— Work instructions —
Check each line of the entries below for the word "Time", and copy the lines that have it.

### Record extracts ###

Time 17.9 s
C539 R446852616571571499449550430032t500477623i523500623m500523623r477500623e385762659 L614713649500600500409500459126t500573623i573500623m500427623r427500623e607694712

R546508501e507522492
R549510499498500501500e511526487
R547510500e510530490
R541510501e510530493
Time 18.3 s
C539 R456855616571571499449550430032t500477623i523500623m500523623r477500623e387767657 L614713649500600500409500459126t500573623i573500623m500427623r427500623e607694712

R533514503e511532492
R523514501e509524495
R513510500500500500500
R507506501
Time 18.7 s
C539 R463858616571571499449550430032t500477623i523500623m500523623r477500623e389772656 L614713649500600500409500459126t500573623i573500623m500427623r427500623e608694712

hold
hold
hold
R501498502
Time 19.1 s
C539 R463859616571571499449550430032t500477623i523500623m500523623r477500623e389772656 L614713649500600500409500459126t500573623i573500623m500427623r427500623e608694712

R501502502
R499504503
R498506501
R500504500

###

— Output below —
Time 17.9 s
Time 18.3 s
Time 18.7 s
Time 19.1 s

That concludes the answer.